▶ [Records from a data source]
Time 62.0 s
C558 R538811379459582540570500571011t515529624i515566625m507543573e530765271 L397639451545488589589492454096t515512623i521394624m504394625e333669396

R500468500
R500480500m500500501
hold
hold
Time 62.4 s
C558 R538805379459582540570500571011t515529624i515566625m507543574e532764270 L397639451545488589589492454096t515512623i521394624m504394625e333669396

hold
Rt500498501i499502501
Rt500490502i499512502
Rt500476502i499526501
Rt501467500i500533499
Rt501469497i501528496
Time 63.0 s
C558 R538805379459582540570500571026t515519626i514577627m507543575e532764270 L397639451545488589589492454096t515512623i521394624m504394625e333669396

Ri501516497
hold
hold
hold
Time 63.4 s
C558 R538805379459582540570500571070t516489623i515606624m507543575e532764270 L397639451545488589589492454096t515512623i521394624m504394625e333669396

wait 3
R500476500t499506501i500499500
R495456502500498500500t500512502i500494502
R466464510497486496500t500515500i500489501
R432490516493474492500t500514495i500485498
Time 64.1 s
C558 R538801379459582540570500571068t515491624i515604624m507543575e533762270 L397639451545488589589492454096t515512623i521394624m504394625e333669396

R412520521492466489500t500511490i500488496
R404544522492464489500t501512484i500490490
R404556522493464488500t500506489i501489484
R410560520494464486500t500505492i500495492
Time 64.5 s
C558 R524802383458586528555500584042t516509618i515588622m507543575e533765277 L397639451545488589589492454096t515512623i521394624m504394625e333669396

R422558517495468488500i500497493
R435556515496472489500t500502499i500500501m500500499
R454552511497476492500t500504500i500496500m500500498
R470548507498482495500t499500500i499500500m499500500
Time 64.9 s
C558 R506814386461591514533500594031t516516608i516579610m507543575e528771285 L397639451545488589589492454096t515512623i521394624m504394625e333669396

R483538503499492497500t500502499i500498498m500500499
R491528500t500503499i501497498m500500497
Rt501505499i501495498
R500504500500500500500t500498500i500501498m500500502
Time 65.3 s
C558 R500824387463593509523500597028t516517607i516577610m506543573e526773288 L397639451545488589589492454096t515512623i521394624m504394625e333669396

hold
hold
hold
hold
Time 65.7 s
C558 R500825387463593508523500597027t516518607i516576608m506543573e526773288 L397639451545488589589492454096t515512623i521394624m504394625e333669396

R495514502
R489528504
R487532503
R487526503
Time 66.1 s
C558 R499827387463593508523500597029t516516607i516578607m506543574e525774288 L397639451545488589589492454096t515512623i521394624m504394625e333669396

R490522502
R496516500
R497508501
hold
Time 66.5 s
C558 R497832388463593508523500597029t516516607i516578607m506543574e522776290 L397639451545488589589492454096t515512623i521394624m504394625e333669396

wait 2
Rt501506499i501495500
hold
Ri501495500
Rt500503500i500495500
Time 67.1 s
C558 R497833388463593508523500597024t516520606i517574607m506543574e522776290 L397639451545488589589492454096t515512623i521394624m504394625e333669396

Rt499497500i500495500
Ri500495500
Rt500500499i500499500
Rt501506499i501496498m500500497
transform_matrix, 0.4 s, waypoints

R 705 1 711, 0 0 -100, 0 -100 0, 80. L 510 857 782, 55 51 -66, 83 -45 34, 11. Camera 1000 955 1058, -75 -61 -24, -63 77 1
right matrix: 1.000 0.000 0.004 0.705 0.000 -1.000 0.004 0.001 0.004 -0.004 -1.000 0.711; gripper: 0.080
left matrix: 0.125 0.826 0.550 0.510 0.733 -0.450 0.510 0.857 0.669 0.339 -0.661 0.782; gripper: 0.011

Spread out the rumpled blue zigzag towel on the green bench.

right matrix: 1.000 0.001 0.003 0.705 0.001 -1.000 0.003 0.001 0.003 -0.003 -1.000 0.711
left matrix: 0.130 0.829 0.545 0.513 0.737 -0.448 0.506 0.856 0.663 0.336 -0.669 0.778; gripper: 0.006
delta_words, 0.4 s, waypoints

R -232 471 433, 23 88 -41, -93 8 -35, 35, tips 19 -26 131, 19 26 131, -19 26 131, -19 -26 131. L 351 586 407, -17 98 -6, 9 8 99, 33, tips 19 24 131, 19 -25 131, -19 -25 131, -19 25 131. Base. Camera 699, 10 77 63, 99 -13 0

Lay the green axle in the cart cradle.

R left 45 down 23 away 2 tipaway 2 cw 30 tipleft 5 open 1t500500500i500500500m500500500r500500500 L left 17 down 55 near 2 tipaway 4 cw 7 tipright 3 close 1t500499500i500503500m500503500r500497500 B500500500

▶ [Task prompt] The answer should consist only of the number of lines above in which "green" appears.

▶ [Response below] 2